Multilabel classification using LLMs

I needed to know what’s the best way to finetune LLM models for multiclass classification tasks where there are more than 100 classes. I assume that ‘Text Generation’ is the main functionality of these LLMs and most of the coding examples and documentations show the ‘Text Generation’ as the example only.

I know that I can generate those labels by finetuning these ‘Text Generation’ models on my dataset, but this will only train the LLMs on the labels that are present in the train dataset and still there are labels which are missing from my train dataset. The ideal scenario would be to have datasets for all the classes in my train dataset but it’s not the case as of now. Also, there might be instances where these text generation models would generate new classes of their own which doesn’t exist at all.
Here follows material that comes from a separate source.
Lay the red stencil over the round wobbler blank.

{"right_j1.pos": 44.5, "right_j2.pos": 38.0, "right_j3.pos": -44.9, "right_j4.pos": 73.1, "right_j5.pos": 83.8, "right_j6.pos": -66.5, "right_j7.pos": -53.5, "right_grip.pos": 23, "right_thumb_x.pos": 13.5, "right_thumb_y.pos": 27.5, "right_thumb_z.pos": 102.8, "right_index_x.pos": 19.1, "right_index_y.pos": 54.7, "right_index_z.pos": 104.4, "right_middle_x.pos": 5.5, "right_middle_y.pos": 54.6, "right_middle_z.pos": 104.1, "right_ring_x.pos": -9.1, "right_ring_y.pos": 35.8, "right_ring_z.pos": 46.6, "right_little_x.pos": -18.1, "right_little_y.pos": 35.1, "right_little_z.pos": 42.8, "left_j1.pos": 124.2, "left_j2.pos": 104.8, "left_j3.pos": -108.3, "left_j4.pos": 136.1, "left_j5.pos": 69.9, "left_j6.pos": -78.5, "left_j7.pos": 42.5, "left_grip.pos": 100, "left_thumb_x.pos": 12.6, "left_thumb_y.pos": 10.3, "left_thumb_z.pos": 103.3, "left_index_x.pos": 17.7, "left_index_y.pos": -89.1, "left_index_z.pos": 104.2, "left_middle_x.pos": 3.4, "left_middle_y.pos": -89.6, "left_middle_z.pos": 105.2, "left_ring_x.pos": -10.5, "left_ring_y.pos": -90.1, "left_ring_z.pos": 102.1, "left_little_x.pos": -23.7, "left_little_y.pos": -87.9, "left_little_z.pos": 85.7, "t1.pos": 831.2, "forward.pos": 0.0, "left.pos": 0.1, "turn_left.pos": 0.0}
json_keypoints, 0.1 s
I have seen on HF that there are model classes of these LLMs like ‘LlamaforSequenceClassification’ with sequence classification heads but haven’t found any example of their implementation.

I know that BERT models are used for the Sequence Classification tasks but can I do it using any of the LLMs? If possible, please share any example for the same.

Below I attach an example of multilabel classification with an LLM model.

Thank you for your reply. I wanted to know if I can use the LLMs like Llama2, Mistal, Phi2 (Decoder only models) for text classification just like you did here with BERT (which is an encoder model).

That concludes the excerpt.